There are some signs that the problems are starting to register in the medical profession. In an article for the Women’s Feature Service, Leslie George notes that after the 1993 killing of Dr. John Britton outside a Pensacola, Florida, abortion clinic, young doctors-to-be formed Medical Students for Choice with the goal of pushing for increased abortion training; some of their older counterparts hold workshops to train family practitioners and other doctors in the procedure. JAMWA’s Westhoff reports that a medical committee charged with setting standards for OB-GYN training is considering language under which “experience with induced abortion and management of its complications must be part of residency training, except for residents with moral or religious objections to the former”; some hospitals are working out rotation arrangements with abortion clinics for their residents.

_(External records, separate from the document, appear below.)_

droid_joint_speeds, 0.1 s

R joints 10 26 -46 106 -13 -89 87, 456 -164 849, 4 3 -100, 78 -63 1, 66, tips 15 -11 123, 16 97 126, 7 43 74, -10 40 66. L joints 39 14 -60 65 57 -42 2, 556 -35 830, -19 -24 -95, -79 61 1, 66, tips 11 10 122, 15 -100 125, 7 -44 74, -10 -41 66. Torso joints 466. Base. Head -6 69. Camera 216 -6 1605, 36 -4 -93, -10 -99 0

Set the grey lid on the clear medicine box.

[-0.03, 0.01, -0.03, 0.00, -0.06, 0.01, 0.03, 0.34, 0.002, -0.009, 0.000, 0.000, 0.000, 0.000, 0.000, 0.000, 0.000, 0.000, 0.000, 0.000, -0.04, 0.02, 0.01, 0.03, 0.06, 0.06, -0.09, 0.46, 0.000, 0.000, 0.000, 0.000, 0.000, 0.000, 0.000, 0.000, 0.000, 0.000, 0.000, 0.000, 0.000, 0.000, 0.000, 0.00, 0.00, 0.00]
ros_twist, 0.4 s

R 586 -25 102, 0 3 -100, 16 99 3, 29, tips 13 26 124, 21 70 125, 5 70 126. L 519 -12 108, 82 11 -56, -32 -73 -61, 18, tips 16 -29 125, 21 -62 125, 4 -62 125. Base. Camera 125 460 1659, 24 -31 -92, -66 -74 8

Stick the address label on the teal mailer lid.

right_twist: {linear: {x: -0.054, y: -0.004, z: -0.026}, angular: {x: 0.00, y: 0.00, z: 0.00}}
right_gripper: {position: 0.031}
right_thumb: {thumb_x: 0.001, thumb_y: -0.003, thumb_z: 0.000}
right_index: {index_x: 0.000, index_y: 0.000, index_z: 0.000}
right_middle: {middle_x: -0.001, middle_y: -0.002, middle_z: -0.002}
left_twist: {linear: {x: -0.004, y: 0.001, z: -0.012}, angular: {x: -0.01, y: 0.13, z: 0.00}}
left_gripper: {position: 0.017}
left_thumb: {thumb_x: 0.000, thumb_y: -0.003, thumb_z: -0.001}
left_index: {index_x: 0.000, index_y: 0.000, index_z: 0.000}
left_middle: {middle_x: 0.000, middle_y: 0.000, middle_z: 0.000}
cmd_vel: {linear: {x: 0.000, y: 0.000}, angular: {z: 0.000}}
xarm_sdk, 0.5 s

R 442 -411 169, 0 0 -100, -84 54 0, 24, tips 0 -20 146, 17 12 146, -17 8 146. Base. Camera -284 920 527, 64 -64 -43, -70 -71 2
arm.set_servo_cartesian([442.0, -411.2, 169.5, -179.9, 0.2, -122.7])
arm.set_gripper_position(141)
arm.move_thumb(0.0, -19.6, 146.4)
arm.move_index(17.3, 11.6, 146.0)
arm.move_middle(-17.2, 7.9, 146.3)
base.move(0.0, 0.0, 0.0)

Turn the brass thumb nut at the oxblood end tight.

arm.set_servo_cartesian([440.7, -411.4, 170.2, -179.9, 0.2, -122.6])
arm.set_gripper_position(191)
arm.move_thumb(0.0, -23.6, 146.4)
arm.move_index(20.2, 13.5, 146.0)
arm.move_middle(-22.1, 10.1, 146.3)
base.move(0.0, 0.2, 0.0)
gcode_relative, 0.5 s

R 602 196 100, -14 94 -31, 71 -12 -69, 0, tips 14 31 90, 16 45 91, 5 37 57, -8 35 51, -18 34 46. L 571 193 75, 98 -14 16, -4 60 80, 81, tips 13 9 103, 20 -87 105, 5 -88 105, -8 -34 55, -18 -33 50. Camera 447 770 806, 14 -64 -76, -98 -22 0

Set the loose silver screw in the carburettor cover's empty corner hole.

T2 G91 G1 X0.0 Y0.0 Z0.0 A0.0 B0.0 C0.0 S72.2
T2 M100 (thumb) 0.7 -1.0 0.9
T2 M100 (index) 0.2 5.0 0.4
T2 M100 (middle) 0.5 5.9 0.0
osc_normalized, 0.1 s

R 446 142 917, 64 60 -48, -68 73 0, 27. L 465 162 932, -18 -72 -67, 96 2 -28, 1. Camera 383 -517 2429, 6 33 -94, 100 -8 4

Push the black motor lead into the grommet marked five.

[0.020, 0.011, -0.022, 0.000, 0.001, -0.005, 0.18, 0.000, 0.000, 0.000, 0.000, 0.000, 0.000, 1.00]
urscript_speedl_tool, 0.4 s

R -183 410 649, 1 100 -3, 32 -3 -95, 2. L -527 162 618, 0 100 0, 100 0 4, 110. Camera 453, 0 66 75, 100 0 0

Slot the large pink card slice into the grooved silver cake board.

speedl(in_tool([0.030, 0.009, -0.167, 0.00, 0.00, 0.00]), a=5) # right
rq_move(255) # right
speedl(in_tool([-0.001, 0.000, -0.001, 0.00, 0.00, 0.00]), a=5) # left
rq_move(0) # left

And there are efforts to encourage other medical professionals, like physician assistants, to do abortions in areas where the doctor is many miles away.
Lest all this sound too encouraging to pro-choicers, the bad news comes in one final JAMWA article: If access to abortion is becoming a problem in the United States, Deborah Maine, Katrina Karkazis, and Nancy Bolan report, the issue is one of life and death for women in much of the rest of the world. They note that about one in 21 women in Africa will die as a result of complications from pregnancy or childbirth, compared to one in 6,366 in North America. Complications of induced abortions—fully or partially outlawed in countries containing more than half the world’s population, but widely performed nevertheless—account for an estimated 14 percent of maternal deaths, totaling between 70,000 and 200,000 worldwide annually; in other words, every day 200 to 550 women die trying to terminate a pregnancy. In Latin America, botched abortions are the leading cause of death for women aged 15 to 39. For most of the world’s women, the authors conclude, “the bad old days are still here.”